Matt Taibbi’s piece in Rolling Stone is as depressing as it is important. It’s more than just a must-read article, it’s also a must-remember look at how the political process works (or in this case, doesn’t) in Washington.
The pitch is straightforward enough: Taibbi spent a month in Rep. Bernie Sanders’ (I-Vt.) office, watching how legislation works its way through the Hill. Sounds like basic how-a-bill-becomes-a-law stuff, right? Wrong. As Sanders told Taibbi early on, “Nobody knows how this place is run. If they did, they’d go nuts.” He wasn’t kidding.
Like David Sirota, I think the real lesson of the article is the explanation of how Republican leaders in both chambers quietly kill popular amendments to legislation, even after they’ve been approved on the floor by lawmakers.
Taibbi takes a close look at four specific amendments, all of which were sponsored by Sanders, but the third example was particularly breathtaking.
Across the Rayburn building on the second floor, a two-page memo rolls over the fax machine in Sanders’ office. Warren Gunnels, the congressman’s legislative director, has been working the phones all day long, monitoring the Capitol Hill gossip around a vote that is to take place in the Senate later that afternoon. Now a contact of his has sent him a fax copy of an item making its way around the senatorial offices that day. Gunnels looks at the paper and laughs.
The memo appears to be printed on the official stationery of the Export-Import Bank, a federally subsidized institution whose official purpose is to lend money to overseas business ventures as a means of creating a market for U.S. exports. That’s the official mission. A less full-of-shit description of Ex-Im might describe it as a federal slush fund that gives away massive low-interest loans to companies that a) don’t need the money and b) have recently made gigantic contributions to the right people.

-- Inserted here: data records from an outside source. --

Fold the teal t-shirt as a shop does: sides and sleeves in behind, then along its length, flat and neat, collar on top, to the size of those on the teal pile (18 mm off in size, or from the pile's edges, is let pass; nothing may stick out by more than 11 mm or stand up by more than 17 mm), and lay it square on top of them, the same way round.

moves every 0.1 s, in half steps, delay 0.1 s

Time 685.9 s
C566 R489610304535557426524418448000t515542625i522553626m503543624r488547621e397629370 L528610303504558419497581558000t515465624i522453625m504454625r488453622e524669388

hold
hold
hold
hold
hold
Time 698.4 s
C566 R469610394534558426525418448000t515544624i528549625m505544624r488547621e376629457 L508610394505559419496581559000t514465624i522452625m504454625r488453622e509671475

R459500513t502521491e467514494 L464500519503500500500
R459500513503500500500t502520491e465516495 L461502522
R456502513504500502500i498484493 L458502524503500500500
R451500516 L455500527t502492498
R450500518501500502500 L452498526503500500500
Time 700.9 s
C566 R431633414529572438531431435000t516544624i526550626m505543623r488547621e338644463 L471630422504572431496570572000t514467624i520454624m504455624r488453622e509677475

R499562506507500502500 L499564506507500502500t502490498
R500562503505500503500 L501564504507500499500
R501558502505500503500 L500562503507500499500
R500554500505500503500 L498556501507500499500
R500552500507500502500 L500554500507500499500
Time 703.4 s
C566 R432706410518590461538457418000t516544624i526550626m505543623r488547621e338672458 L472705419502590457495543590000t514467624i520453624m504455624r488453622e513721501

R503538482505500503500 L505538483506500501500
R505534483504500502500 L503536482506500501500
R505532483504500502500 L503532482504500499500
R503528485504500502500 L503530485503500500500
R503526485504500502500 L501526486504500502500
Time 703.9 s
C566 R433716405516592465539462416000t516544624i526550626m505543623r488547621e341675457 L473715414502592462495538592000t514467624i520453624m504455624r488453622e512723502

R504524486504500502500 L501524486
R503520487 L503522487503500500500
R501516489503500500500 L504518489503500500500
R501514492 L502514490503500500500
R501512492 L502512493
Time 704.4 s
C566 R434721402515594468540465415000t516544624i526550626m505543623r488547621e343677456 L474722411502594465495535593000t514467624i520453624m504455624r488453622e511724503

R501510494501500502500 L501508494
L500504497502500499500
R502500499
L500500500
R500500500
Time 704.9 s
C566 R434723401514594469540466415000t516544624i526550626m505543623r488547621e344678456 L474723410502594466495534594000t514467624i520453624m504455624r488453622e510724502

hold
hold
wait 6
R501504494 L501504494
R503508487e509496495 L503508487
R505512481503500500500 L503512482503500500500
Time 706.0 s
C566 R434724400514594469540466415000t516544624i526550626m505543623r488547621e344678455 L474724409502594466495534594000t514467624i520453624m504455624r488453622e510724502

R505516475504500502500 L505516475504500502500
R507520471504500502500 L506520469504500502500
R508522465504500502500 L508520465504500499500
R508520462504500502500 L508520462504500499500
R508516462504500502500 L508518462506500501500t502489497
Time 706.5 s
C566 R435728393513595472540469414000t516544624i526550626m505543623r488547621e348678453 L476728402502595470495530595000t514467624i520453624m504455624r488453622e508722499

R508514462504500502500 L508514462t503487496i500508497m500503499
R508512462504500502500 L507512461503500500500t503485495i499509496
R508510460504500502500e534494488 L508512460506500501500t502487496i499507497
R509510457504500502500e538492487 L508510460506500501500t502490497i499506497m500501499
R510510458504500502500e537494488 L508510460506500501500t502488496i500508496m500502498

The afternoon Senate vote is the next act in a genuinely thrilling drama that Sanders himself started in the House a few weeks before. On June 28th, Sanders scored a stunning victory when the House voted 313-114 to approve his amendment to block a $5 billion loan by the Ex-Im Bank to Westinghouse to build four nuclear power plants in China.
The Ex-Im loan was a policy so dumb and violently opposed to American interests that lawmakers who voted for it had serious trouble coming up with a plausible excuse for approving it. In essence, the U.S. was giving $5 billion to a state-subsidized British utility (Westinghouse is a subsidiary of British Nuclear Fuels) to build up the infrastructure of our biggest trade competitor, along the way sharing advanced nuclear technology with a Chinese conglomerate that had, in the past, shared nuclear know-how with Iran and Pakistan.
I know it’s hard to imagine, but it gets worse. Read the article. Keep a bottle of Maalox handy.